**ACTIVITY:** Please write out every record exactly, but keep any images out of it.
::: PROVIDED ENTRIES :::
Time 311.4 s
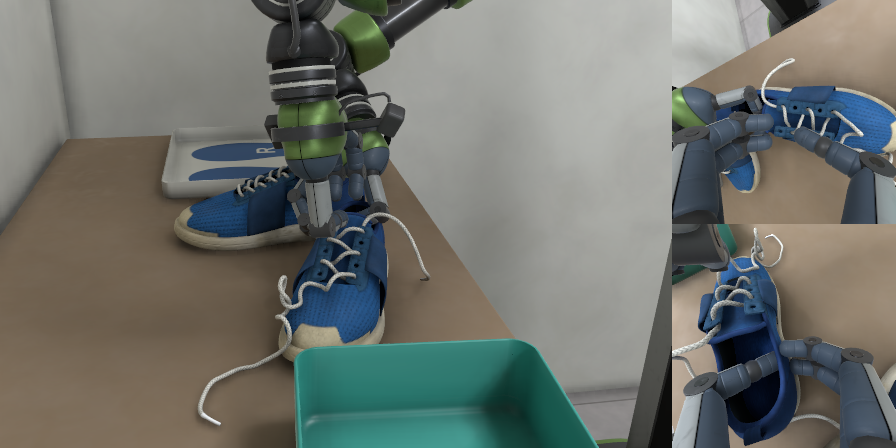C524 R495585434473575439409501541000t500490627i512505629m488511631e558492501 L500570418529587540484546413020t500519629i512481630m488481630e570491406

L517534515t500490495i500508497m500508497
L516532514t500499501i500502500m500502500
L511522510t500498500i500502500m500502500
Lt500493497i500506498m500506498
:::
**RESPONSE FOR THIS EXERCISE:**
Time 311.4 s
C524 R495585434473575439409501541000t500490627i512505629m488511631e558492501 L500570418529587540484546413020t500519629i512481630m488481630e570491406

L517534515t500490495i500508497m500508497
L516532514t500499501i500502500m500502500
L511522510t500498500i500502500m500502500
Lt500493497i500506498m500506498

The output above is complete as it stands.